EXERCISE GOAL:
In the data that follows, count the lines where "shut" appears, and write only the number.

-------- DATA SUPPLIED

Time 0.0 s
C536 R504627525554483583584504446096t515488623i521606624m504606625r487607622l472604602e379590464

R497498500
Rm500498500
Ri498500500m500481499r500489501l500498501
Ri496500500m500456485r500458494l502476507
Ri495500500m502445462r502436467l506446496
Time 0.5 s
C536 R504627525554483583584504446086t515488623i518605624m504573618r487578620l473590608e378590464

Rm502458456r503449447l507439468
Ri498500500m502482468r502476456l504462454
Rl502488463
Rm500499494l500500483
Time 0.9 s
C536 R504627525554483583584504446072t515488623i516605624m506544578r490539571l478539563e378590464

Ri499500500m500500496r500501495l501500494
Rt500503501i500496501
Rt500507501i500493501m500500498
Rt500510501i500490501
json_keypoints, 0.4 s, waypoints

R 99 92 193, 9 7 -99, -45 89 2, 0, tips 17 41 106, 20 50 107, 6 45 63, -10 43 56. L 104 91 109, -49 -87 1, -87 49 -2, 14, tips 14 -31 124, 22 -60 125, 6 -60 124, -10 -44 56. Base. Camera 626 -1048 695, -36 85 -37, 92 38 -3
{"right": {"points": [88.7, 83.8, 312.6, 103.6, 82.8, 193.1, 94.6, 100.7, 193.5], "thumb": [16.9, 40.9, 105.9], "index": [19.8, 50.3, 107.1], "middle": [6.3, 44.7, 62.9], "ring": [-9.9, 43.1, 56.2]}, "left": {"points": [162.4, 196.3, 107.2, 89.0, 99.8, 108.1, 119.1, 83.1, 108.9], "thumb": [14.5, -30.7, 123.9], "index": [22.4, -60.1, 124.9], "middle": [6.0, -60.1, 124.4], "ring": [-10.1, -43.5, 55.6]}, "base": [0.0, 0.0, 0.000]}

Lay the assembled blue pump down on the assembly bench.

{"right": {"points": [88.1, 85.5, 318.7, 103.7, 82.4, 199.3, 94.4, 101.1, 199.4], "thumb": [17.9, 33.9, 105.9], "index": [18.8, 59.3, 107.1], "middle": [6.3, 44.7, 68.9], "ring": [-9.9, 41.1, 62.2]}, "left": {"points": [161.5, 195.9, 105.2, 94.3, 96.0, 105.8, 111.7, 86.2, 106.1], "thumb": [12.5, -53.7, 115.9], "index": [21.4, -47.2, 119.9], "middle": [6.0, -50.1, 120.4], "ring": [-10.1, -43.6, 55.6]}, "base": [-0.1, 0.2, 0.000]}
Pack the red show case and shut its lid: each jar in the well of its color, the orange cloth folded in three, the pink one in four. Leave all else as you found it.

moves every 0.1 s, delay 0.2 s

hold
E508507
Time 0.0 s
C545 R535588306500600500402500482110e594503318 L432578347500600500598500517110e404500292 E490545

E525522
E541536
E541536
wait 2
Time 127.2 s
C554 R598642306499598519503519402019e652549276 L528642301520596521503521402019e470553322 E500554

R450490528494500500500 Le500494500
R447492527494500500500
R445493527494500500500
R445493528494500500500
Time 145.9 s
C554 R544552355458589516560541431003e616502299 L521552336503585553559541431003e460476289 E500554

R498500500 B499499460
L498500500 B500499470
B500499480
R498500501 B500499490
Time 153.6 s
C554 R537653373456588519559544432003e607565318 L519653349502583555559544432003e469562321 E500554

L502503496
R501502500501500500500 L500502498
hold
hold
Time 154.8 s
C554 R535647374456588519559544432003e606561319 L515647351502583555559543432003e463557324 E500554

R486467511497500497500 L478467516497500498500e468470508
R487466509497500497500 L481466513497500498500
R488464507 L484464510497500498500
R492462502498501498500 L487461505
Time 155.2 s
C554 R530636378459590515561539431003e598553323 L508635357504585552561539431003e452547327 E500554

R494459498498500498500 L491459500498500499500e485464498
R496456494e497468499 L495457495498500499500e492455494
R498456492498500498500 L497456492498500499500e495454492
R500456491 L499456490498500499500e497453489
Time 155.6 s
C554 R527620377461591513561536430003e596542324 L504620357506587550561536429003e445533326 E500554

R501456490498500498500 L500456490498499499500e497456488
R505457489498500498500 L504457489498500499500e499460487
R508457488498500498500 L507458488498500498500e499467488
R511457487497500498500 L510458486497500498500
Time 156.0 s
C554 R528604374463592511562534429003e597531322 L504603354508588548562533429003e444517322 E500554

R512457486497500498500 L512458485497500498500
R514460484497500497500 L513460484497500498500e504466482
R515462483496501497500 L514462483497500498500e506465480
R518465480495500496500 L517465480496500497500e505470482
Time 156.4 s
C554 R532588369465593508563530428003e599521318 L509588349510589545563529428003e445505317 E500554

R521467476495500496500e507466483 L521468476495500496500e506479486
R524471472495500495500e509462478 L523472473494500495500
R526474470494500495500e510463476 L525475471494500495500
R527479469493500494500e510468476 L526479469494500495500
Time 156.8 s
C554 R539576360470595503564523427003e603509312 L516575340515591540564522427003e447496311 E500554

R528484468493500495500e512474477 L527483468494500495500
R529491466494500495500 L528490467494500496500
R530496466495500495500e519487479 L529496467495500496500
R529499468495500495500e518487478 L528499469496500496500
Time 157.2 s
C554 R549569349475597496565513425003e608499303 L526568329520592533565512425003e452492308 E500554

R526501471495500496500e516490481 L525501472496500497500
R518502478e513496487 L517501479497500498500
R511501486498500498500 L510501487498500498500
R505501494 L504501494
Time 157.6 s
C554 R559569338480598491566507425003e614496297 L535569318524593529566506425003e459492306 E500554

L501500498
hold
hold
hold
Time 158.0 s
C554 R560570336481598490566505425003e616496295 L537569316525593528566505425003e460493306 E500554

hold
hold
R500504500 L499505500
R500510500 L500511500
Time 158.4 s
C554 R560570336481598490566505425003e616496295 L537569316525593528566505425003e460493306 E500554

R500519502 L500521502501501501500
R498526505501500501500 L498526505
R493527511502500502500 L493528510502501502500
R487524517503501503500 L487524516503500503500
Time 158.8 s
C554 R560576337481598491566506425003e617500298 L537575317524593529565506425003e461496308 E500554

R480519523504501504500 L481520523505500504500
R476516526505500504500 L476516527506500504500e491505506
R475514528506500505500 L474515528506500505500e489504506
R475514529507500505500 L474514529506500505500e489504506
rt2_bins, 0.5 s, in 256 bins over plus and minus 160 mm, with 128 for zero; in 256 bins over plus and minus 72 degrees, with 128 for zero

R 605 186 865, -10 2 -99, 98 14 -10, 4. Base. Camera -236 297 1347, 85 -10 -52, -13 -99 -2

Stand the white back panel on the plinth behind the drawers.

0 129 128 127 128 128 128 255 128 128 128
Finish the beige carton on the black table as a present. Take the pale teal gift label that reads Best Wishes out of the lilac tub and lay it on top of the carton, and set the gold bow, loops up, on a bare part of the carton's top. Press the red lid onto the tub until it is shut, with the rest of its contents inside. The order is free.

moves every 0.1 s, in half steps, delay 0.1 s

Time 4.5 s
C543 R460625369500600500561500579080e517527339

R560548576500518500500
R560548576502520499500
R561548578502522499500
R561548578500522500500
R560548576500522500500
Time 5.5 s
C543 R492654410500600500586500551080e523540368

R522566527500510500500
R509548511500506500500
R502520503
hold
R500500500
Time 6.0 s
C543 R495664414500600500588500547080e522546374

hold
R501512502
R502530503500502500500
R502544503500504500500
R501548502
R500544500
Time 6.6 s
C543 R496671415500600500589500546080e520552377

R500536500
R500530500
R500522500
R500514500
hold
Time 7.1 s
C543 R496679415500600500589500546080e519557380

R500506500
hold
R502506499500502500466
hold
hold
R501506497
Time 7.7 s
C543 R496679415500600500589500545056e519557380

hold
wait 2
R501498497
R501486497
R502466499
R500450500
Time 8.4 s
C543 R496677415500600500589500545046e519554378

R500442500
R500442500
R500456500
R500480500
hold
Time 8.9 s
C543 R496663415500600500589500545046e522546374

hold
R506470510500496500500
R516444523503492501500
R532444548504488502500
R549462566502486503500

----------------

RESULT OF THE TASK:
2